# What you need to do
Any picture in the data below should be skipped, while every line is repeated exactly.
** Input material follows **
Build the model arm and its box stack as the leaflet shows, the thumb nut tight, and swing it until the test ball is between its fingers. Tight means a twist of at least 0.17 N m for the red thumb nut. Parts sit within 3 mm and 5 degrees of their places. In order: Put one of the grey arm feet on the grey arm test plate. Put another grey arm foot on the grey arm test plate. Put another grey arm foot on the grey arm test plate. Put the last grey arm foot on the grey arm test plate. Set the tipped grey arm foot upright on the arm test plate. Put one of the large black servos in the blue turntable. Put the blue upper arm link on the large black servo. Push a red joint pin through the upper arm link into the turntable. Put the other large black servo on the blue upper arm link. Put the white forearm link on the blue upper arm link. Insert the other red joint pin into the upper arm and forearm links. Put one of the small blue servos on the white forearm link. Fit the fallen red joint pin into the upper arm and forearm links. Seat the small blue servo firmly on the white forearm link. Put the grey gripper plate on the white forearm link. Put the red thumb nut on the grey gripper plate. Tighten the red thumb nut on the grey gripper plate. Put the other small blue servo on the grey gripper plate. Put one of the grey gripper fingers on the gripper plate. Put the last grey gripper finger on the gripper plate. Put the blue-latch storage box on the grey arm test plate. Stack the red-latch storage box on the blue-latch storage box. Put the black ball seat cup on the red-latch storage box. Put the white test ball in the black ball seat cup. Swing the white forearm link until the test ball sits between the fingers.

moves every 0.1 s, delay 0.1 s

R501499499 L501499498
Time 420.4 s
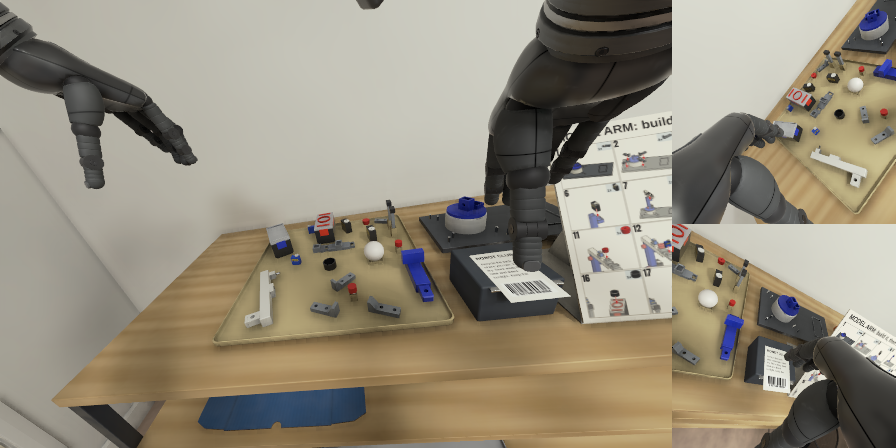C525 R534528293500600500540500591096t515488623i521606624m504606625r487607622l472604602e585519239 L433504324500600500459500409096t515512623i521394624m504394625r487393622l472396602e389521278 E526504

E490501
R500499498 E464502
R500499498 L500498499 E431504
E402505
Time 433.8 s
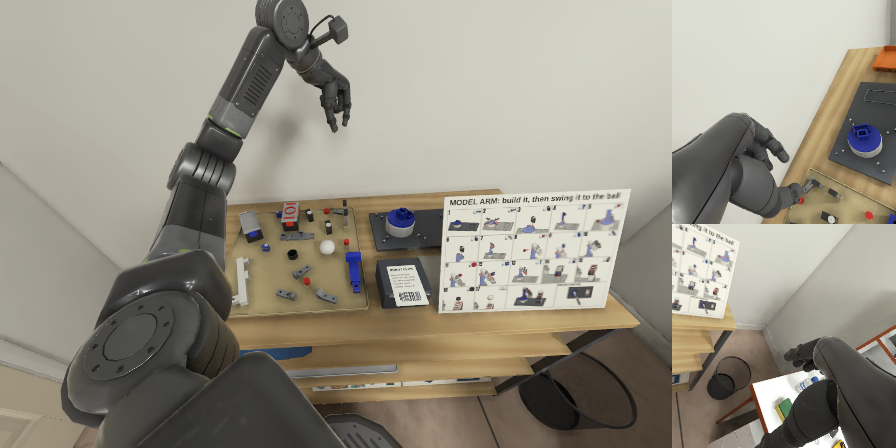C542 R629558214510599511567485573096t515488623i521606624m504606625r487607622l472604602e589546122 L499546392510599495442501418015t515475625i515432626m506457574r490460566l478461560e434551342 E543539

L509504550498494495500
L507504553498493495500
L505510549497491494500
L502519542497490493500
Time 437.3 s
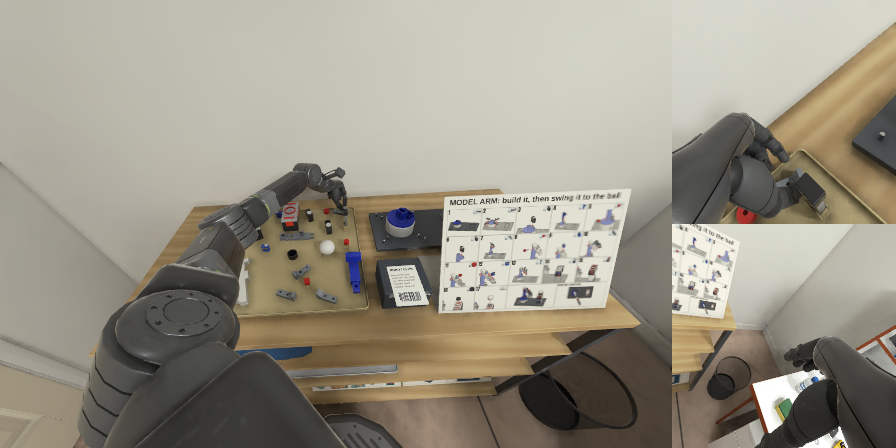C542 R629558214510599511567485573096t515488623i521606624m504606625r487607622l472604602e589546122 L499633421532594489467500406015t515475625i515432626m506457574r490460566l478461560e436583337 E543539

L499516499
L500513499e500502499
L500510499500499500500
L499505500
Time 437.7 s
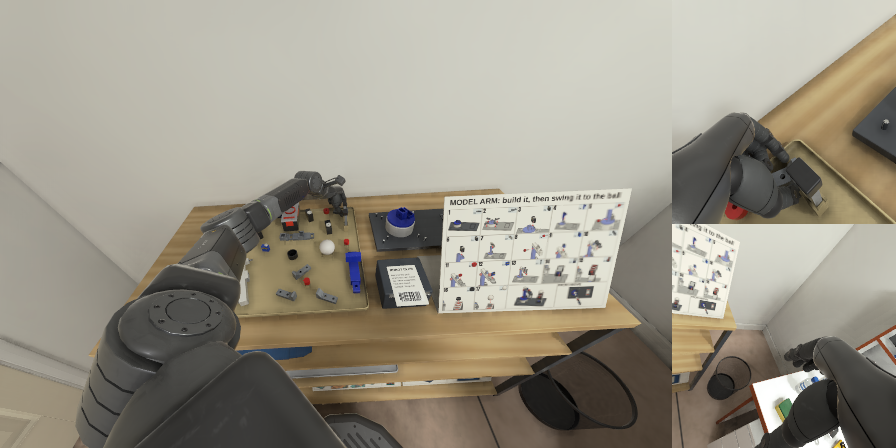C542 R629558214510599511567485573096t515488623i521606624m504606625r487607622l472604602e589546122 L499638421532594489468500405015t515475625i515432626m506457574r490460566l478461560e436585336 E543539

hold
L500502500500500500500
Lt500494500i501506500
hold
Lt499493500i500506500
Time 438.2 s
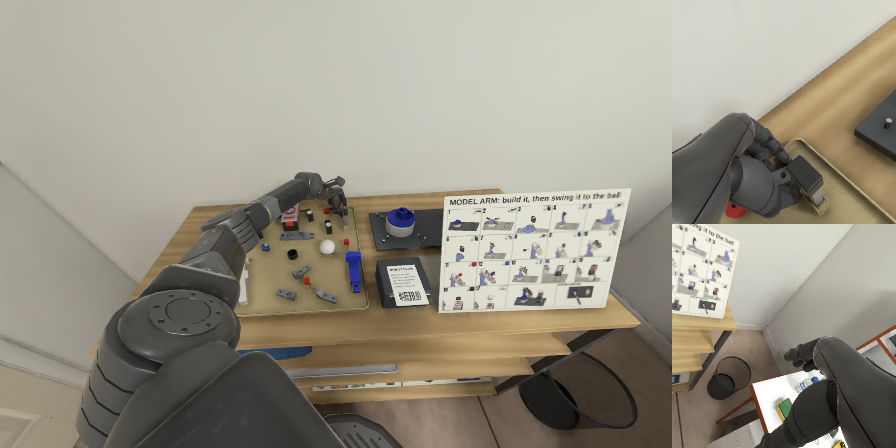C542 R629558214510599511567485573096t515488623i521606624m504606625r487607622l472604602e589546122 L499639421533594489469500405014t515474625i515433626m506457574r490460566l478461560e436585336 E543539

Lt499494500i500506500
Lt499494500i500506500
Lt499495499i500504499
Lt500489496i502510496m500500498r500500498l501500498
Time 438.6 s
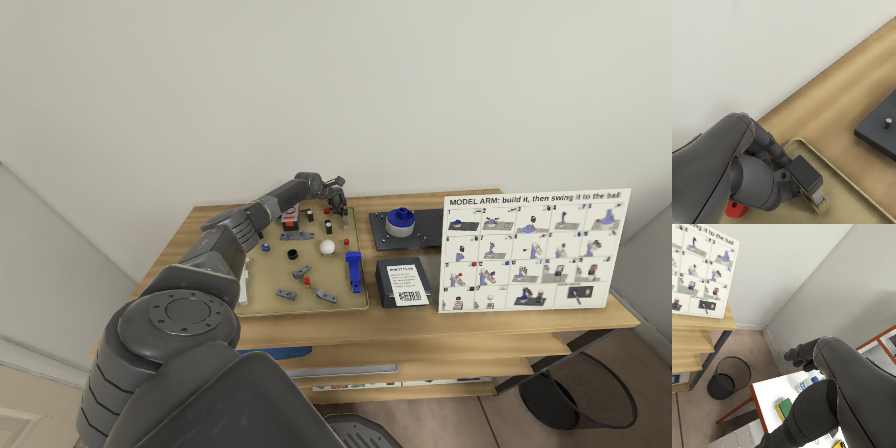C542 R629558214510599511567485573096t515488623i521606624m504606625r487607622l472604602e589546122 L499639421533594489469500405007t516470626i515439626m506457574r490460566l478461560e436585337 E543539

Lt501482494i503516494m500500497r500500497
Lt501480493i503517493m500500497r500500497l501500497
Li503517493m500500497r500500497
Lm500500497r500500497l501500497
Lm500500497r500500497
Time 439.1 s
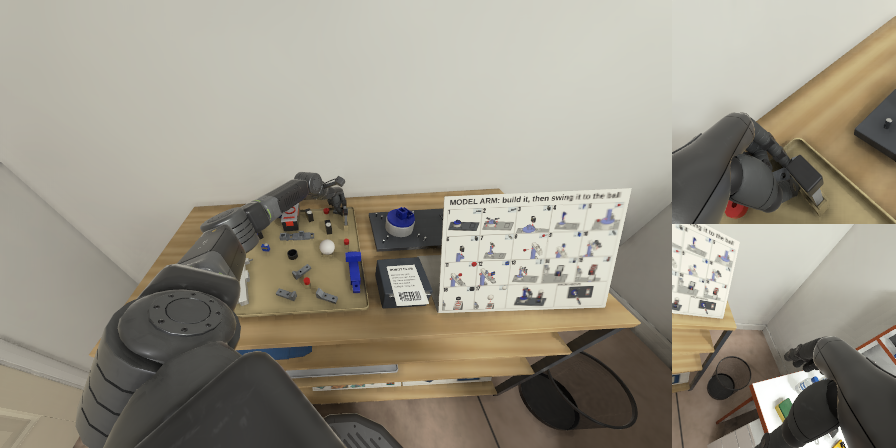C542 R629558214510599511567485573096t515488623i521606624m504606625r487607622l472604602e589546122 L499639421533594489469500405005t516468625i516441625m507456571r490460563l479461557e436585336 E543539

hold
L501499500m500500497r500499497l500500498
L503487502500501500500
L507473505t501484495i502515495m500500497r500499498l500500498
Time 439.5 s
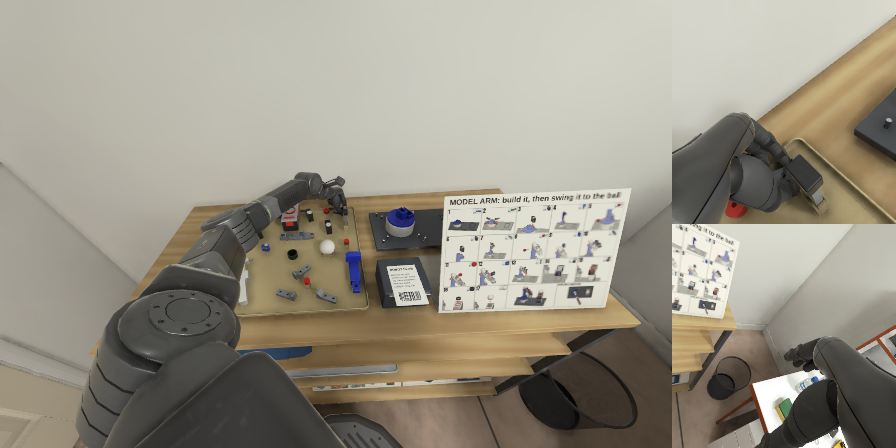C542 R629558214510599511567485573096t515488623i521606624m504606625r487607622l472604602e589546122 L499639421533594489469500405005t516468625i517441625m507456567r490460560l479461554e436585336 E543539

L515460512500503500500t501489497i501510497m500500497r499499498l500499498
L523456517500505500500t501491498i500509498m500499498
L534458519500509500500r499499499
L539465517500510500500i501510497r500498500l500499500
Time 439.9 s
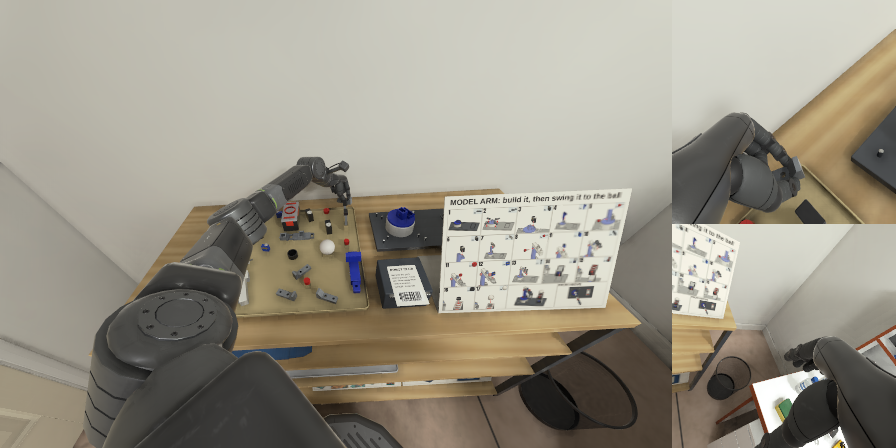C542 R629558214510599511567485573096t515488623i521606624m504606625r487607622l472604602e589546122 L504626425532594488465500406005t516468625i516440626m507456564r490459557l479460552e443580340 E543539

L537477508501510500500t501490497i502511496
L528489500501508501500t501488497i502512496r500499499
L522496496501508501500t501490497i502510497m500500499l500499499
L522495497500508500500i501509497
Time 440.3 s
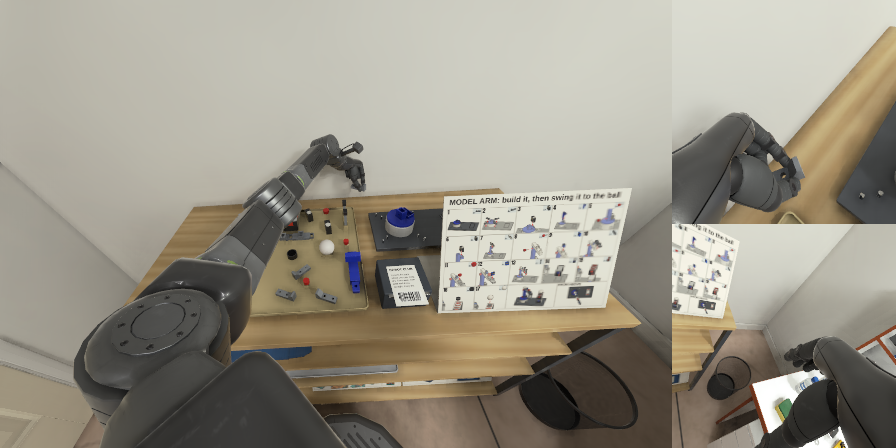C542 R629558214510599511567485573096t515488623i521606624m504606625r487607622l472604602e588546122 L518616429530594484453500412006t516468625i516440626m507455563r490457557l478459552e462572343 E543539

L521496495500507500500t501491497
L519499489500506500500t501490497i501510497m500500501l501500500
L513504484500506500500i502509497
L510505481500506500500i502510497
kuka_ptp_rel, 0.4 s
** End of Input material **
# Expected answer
Build the model arm and its box stack as the leaflet shows, the thumb nut tight, and swing it until the test ball is between its fingers. Tight means a twist of at least 0.17 N m for the red thumb nut. Parts sit within 3 mm and 5 degrees of their places. In order: Put one of the grey arm feet on the grey arm test plate. Put another grey arm foot on the grey arm test plate. Put another grey arm foot on the grey arm test plate. Put the last grey arm foot on the grey arm test plate. Set the tipped grey arm foot upright on the arm test plate. Put one of the large black servos in the blue turntable. Put the blue upper arm link on the large black servo. Push a red joint pin through the upper arm link into the turntable. Put the other large black servo on the blue upper arm link. Put the white forearm link on the blue upper arm link. Insert the other red joint pin into the upper arm and forearm links. Put one of the small blue servos on the white forearm link. Fit the fallen red joint pin into the upper arm and forearm links. Seat the small blue servo firmly on the white forearm link. Put the grey gripper plate on the white forearm link. Put the red thumb nut on the grey gripper plate. Tighten the red thumb nut on the grey gripper plate. Put the other small blue servo on the grey gripper plate. Put one of the grey gripper fingers on the gripper plate. Put the last grey gripper finger on the gripper plate. Put the blue-latch storage box on the grey arm test plate. Stack the red-latch storage box on the blue-latch storage box. Put the black ball seat cup on the red-latch storage box. Put the white test ball in the black ball seat cup. Swing the white forearm link until the test ball sits between the fingers.

moves every 0.1 s, delay 0.1 s

R501499499 L501499498
Time 420.4 s
C525 R534528293500600500540500591096t515488623i521606624m504606625r487607622l472604602e585519239 L433504324500600500459500409096t515512623i521394624m504394625r487393622l472396602e389521278 E526504

E490501
R500499498 E464502
R500499498 L500498499 E431504
E402505
Time 433.8 s
C542 R629558214510599511567485573096t515488623i521606624m504606625r487607622l472604602e589546122 L499546392510599495442501418015t515475625i515432626m506457574r490460566l478461560e434551342 E543539

L509504550498494495500
L507504553498493495500
L505510549497491494500
L502519542497490493500
Time 437.3 s
C542 R629558214510599511567485573096t515488623i521606624m504606625r487607622l472604602e589546122 L499633421532594489467500406015t515475625i515432626m506457574r490460566l478461560e436583337 E543539

L499516499
L500513499e500502499
L500510499500499500500
L499505500
Time 437.7 s
C542 R629558214510599511567485573096t515488623i521606624m504606625r487607622l472604602e589546122 L499638421532594489468500405015t515475625i515432626m506457574r490460566l478461560e436585336 E543539

hold
L500502500500500500500
Lt500494500i501506500
hold
Lt499493500i500506500
Time 438.2 s
C542 R629558214510599511567485573096t515488623i521606624m504606625r487607622l472604602e589546122 L499639421533594489469500405014t515474625i515433626m506457574r490460566l478461560e436585336 E543539

Lt499494500i500506500
Lt499494500i500506500
Lt499495499i500504499
Lt500489496i502510496m500500498r500500498l501500498
Time 438.6 s
C542 R629558214510599511567485573096t515488623i521606624m504606625r487607622l472604602e589546122 L499639421533594489469500405007t516470626i515439626m506457574r490460566l478461560e436585337 E543539

Lt501482494i503516494m500500497r500500497
Lt501480493i503517493m500500497r500500497l501500497
Li503517493m500500497r500500497
Lm500500497r500500497l501500497
Lm500500497r500500497
Time 439.1 s
C542 R629558214510599511567485573096t515488623i521606624m504606625r487607622l472604602e589546122 L499639421533594489469500405005t516468625i516441625m507456571r490460563l479461557e436585336 E543539

hold
L501499500m500500497r500499497l500500498
L503487502500501500500
L507473505t501484495i502515495m500500497r500499498l500500498
Time 439.5 s
C542 R629558214510599511567485573096t515488623i521606624m504606625r487607622l472604602e589546122 L499639421533594489469500405005t516468625i517441625m507456567r490460560l479461554e436585336 E543539

L515460512500503500500t501489497i501510497m500500497r499499498l500499498
L523456517500505500500t501491498i500509498m500499498
L534458519500509500500r499499499
L539465517500510500500i501510497r500498500l500499500
Time 439.9 s
C542 R629558214510599511567485573096t515488623i521606624m504606625r487607622l472604602e589546122 L504626425532594488465500406005t516468625i516440626m507456564r490459557l479460552e443580340 E543539

L537477508501510500500t501490497i502511496
L528489500501508501500t501488497i502512496r500499499
L522496496501508501500t501490497i502510497m500500499l500499499
L522495497500508500500i501509497
Time 440.3 s
C542 R629558214510599511567485573096t515488623i521606624m504606625r487607622l472604602e588546122 L518616429530594484453500412006t516468625i516440626m507455563r490457557l478459552e462572343 E543539

L521496495500507500500t501491497
L519499489500506500500t501490497i501510497m500500501l501500500
L513504484500506500500i502509497
L510505481500506500500i502510497
kuka_ptp_rel, 0.4 s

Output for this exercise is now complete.